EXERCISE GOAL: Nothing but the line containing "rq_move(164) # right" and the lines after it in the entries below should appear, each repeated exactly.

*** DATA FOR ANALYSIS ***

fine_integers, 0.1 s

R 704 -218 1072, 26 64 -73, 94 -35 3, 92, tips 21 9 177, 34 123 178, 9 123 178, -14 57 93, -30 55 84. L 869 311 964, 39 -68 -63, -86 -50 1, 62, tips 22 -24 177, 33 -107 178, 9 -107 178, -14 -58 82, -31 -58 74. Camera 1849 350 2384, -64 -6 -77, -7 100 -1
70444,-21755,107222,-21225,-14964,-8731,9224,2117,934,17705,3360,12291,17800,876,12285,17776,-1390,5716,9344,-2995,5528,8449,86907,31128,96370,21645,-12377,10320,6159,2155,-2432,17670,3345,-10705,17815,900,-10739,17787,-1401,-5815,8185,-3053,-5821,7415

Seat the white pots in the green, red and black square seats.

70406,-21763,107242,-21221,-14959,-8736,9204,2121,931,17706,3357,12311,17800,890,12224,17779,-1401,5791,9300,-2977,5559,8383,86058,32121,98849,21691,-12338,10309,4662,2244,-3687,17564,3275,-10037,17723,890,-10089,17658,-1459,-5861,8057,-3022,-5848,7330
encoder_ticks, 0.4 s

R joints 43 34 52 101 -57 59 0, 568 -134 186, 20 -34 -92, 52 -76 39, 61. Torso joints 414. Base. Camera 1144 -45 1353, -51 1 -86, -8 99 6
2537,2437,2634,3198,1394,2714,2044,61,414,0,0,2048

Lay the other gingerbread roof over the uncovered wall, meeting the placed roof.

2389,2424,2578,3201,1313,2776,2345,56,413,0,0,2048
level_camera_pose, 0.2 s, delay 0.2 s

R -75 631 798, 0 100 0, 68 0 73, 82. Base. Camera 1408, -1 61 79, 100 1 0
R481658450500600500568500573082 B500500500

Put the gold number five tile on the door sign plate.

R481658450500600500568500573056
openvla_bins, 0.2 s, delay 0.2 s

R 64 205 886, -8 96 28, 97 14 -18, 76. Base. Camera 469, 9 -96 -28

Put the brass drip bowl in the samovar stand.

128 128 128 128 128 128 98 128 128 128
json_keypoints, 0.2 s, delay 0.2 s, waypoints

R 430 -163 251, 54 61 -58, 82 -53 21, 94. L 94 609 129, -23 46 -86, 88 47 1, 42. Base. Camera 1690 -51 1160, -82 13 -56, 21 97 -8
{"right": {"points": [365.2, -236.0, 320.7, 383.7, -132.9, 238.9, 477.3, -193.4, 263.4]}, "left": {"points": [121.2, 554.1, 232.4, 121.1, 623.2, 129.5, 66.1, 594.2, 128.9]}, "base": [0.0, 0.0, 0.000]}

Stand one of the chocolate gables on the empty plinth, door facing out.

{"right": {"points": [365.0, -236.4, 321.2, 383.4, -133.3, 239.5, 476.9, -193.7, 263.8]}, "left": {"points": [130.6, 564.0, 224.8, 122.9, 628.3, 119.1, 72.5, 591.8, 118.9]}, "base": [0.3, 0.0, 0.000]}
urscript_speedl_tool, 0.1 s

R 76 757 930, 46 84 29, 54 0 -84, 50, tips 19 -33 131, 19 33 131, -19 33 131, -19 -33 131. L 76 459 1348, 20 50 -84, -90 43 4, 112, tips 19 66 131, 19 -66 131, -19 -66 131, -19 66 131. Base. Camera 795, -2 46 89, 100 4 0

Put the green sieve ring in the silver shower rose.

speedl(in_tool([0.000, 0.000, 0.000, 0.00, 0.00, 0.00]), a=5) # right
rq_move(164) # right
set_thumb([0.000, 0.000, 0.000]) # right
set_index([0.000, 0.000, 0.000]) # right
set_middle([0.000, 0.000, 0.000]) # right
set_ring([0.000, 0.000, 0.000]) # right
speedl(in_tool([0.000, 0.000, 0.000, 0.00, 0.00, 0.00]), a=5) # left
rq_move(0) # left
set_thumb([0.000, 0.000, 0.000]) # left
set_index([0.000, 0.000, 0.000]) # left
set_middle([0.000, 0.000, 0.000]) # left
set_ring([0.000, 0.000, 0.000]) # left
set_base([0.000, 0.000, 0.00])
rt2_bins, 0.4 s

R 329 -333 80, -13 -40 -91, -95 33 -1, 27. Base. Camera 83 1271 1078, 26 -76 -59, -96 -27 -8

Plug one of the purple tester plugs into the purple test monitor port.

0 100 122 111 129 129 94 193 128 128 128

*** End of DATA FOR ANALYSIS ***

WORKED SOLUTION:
rq_move(164) # right
set_thumb([0.000, 0.000, 0.000]) # right
set_index([0.000, 0.000, 0.000]) # right
set_middle([0.000, 0.000, 0.000]) # right
set_ring([0.000, 0.000, 0.000]) # right
speedl(in_tool([0.000, 0.000, 0.000, 0.00, 0.00, 0.00]), a=5) # left
rq_move(0) # left
set_thumb([0.000, 0.000, 0.000]) # left
set_index([0.000, 0.000, 0.000]) # left
set_middle([0.000, 0.000, 0.000]) # left
set_ring([0.000, 0.000, 0.000]) # left
set_base([0.000, 0.000, 0.00])
rt2_bins, 0.4 s

R 329 -333 80, -13 -40 -91, -95 33 -1, 27. Base. Camera 83 1271 1078, 26 -76 -59, -96 -27 -8

Plug one of the purple tester plugs into the purple test monitor port.

0 100 122 111 129 129 94 193 128 128 128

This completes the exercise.